A day before Cebulski’s plane landed in New York, a branding manager at Image Comics named David Brothers tweeted a request: that someone should ask Cebulski why he had written “a bunch of ‘Japanese-y’ books” for Marvel in the early 2000s under the name Akira Yoshida.

Cebulski, a white American man, had repeatedly denied the rumor that he’d ever published using a Japanese pseudonym. But the social-media interest in the issue as he began his new job forced him to come clean. “I stopped writing under the pseudonym Akira Yoshida after about a year,” Cebulski told Rich Johnston of Bleeding Cool, the comics site that broke the story on November 28. “It wasn’t transparent, but it taught me a lot about writing, communication, and pressure. I was young and naïve and had a lot to learn back then. But this is all old news that has been dealt with, and now as Marvel’s new Editor-in-Chief, I’m turning a new page and am excited to start sharing all my Marvel experiences with up and coming talent around the globe.” (Cebulski later shared a longer statement with The Atlantic addressing the pseudonym; his comments are included below.*)

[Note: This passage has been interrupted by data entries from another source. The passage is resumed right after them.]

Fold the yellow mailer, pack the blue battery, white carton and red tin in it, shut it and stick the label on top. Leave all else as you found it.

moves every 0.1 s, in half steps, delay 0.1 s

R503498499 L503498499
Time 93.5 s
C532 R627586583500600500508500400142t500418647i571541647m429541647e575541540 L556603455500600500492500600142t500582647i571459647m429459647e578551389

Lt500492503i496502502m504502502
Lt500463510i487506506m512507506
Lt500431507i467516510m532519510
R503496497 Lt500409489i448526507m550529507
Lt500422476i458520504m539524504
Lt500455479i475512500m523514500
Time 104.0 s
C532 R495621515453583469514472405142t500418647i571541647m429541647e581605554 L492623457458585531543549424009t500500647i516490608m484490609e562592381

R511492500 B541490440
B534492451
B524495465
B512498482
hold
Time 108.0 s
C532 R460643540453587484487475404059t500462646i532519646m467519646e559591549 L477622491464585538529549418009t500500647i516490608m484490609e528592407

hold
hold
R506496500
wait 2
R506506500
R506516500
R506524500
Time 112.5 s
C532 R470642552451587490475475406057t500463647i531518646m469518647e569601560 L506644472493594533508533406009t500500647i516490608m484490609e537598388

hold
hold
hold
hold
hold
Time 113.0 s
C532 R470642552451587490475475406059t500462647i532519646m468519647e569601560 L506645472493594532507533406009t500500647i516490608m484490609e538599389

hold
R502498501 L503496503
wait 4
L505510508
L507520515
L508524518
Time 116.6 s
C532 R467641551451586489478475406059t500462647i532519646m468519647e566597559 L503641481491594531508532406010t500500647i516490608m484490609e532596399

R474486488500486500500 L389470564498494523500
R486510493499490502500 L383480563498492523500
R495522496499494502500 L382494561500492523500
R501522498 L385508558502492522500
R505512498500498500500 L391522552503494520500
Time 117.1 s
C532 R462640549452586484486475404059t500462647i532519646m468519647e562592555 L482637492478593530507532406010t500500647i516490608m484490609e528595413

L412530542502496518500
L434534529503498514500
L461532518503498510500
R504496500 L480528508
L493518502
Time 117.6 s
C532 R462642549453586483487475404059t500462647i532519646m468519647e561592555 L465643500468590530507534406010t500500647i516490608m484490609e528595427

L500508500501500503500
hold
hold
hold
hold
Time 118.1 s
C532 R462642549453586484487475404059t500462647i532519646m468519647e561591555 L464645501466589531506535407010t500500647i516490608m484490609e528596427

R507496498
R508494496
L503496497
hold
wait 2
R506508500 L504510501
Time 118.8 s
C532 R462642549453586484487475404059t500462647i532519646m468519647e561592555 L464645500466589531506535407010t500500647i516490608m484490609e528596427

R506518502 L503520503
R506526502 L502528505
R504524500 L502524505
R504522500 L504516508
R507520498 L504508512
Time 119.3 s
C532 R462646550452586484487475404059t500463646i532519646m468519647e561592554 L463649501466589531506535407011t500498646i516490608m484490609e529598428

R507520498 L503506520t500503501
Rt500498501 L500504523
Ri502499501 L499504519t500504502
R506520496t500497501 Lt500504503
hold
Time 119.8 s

Cebulski, who has lived in Japan and is fluent in the language, was hired as an associate editor by Marvel in 2002, partly due to his background working with Japanese artists. (The initial press release jokingly referred to him as “C.B-san.”) He had written for the company before, including a stint on the short-lived “Marvel Mangaverse,” which filtered properties like Spider-Man and the X-Men through the lens of classic manga. Soon he was helping to oversee critical darlings like Runaways, now adapted into a new Hulu series. As Bleeding Cool explained, Cebulski’s position as an editor meant he wasn’t allowed to script comics for Marvel without special permission (and if granted permission, he couldn’t be paid extra for his work); yet he began pitching other companies under the Yoshida name in 2003. His work on the Dark Horse books Conan and Hellboy impressed another Marvel editor who, unaware of Yoshida’s real identity, asked Cebulski to pitch as well.

Throughout 2004 and 2005, Cebulski wrote several series for Marvel as Yoshida, including Thor: Son of Asgard and X-Men: Age of Apocalypse. Ninjas were a recurring theme in his work, as antagonists in Wolverine: Soultaker and Kitty Pryde: Shadow & Flame, and as main characters in Elektra: The Hand.
The comics industry has a long history of people adopting pen names. Editors and writers have used them to disguise small staff sizes, or to quietly freelance for the competition. When Stan Lieber and Jacob Kurtzberg published their groundbreaking comics as “Stan Lee” and “Jack Kirby” in 1958, they did so at a time when many American Jews were changing their names to assimilate into mainstream society. Pressures to conform to a white, Anglicized identity can often fall on people with so-called “ethnic” names. In one pertinent example, Chloe Wang—the star of Marvel Television’s Agents of SHIELD—has said she goes by Chloe Bennet in order to get roles.
Marvel executives told Bleeding Cool that Yoshida had stood out for his apparent ability to write “well for an American audience—something [the company] had struggled with in the past when seeking authentic voices.” Yoshida’s pastiche likely vindicated much of Marvel’s previous stereotyping around Asia, which has often been extensive.